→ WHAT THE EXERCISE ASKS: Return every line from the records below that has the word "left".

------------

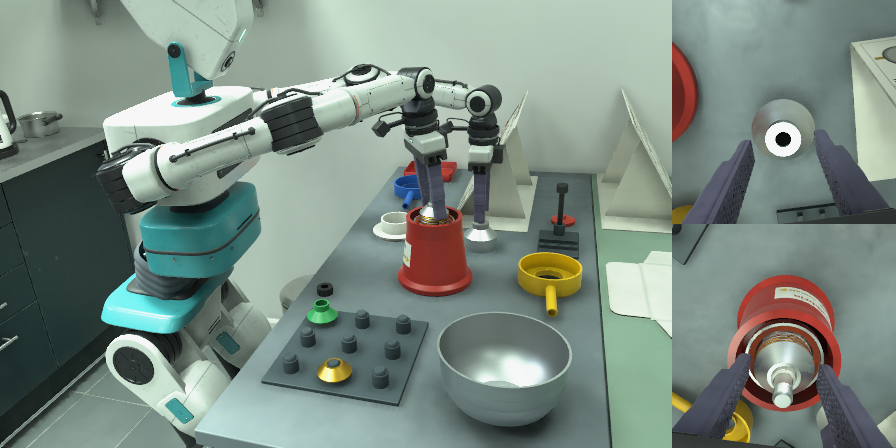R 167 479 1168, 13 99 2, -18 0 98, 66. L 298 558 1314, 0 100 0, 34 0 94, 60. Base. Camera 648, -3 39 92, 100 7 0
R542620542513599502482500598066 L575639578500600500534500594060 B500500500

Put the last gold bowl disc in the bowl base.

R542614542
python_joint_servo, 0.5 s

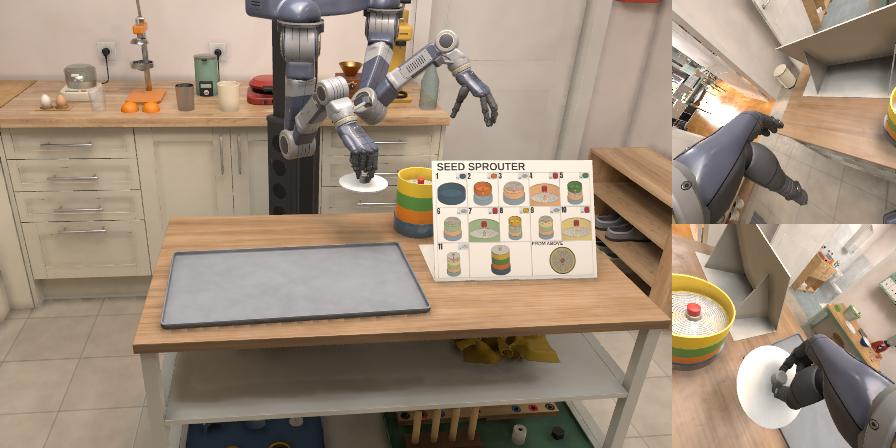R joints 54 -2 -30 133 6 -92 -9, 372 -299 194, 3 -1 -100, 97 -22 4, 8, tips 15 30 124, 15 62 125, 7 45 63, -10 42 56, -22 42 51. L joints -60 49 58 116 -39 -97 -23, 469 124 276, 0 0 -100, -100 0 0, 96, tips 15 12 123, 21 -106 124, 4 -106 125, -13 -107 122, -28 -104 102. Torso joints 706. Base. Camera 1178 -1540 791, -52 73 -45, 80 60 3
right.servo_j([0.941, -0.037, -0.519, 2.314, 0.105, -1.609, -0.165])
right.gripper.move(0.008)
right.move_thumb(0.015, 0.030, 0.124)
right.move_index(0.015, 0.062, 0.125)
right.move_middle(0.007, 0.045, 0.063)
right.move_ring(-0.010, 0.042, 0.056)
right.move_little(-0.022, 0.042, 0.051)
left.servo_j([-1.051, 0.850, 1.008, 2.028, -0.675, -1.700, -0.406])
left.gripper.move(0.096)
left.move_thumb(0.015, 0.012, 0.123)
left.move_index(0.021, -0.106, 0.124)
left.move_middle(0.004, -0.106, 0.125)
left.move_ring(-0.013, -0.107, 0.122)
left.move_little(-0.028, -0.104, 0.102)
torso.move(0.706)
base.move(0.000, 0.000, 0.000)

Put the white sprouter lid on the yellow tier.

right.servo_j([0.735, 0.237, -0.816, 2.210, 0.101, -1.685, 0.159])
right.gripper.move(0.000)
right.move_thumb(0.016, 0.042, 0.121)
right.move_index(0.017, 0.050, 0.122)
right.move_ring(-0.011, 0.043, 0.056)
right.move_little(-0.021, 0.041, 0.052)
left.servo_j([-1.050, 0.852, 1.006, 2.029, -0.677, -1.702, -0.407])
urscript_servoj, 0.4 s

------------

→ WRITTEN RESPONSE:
left.servo_j([-1.051, 0.850, 1.008, 2.028, -0.675, -1.700, -0.406])
left.gripper.move(0.096)
left.move_thumb(0.015, 0.012, 0.123)
left.move_index(0.021, -0.106, 0.124)
left.move_middle(0.004, -0.106, 0.125)
left.move_ring(-0.013, -0.107, 0.122)
left.move_little(-0.028, -0.104, 0.102)
left.servo_j([-1.050, 0.852, 1.006, 2.029, -0.677, -1.702, -0.407])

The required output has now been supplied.